Home>Campaigns>Appellate court backs up right of N.J. election officials to limit use of ballot slogans

Eugene Mazo. (Photo: Eugene Mazo).

Appellate court backs up right of N.J. election officials to limit use of ballot slogans

U.S. Court of Appeals says New Jersey has ‘struck the proper balance’

By David Wildstein, November 25 2022 12:59 pm

New Jersey’s limit on appropriate ballot slogans was upheld by the U.S. Court of Appeals for the Third Circuit on Wednesday, allowing election officials to prevent candidates from using other people’s names or slogans.

The lawsuit came after Eugene Mazo, a constitutional law professor at Rutgers University, tested the state’s slogan law after a brief bids for the Democratic congressional nomination in New  Jersey’s 10th district in 2020 and the 8th district in 2022.

In 2020, Mazo attempted to run under the slogans “Essex County Democratic Committee, Inc.,” “Hudson County Democratic Organization” and “Regular Democratic Organization of Union County” but was blocked because the county organizations are backing Payne.

He filed a lawsuit with shadowy perennial candidate Lisa McCormick in 2020 after he bid to run under the slogans, “Not Me, Us” and “Bernie Sanders Betrayed the NJ Revolution” were rejected because she lacked authorization to use them.

Last summer, U.S. District Court Chief Judge Freda Wolfson dismissed a lawsuit filed by Mazo arguing that a requirement to get the consent of a party organization to use their ballot slogan was unconstitutional.   Wolfson said that Mazo couldn’t “plausibly” claim that the statute violated his First Amendment rights.

“To    safeguard    the    promise    of    democratic    self-governance, our constitution charges States with the noble but often  difficult  duty  to  protect  the  fairness  and  integrity  of elections  without  stifling  the  free  exchange  of  ideas  and associations  that  takes  place  between  voters,  parties,  and candidates  as  part  of  every  political  campaign,” wrote Judge Cheryl Ann Krause of the U.S. Court of Appeals for the Third Circuit.  “And  while courts have their own duty to fiercely guard First Amendment rights, where States enact politically neutral regulations of the mechanics   of   the   electoral   process   itself,   the   deference embodied  in  the Anderson-Burdick balancing  test  is  both appropriate  and  necessary.”

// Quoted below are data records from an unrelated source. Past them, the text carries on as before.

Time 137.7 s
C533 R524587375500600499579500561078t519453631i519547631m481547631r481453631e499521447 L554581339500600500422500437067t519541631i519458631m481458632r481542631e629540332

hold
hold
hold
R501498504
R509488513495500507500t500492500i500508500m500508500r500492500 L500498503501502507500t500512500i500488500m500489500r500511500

Krause said that “New  Jersey  has  struck  a proper  balance  between  the  rights  of  voters,  candidates,  and third parties on the one hand, and the need to ensure order and fairness on the ballot on the other.”

Earlier this year, Mazo sought to use the slogan “Supported by the Governor” in the Union County portion of the 8th; Gov. Phil Murphy had already endorsed Robert J. Menendez for the seat.  He sought to use “Endorsed by the New York Times” in Hudson.

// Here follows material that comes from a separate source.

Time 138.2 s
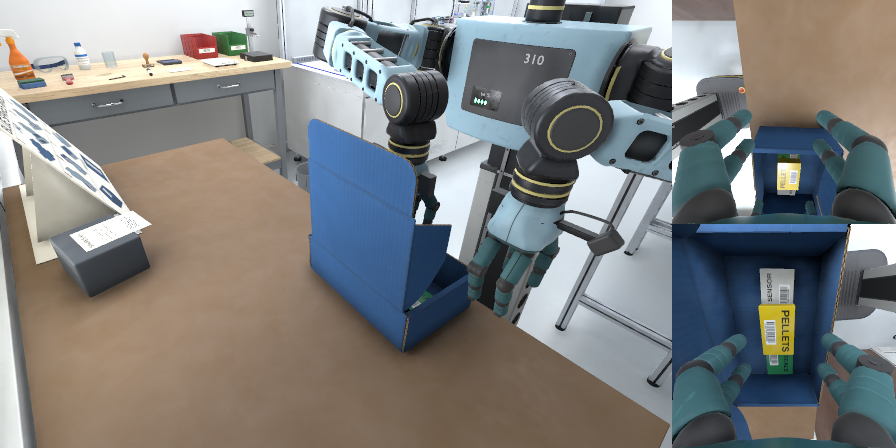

But then-Division of Elections director Robert Giles rejected both slogans, allowing Mazo to only use the “Professor.  Lawyer.  Author.  Immigrant.  Proud Newarker” slogan that he had filed in Essex.  Giles told Mazo that he could not use the slogans without the consent of Murphy and the New York Times, respectively.

The U.S. District Court agreed with Giles, saying that

In the 4th district, Republican Robert Shapiro was permitted to swap out his original slogan, “Let’s Go Brand*n – FJB” with “Let’s Go Brand*n” after election officials explained that “FJB” referred to a particular individual – in this case, an acronym widely known to mean “Fuck Joe Biden” – and that he would need Biden’s permission.

Ultimately, Mazo and Shapiro did not run in the June primary because they failed to obtain fifty valid signatures to get on the ballot.

Manzo and McCormick are on the hook for the costs of the appeal.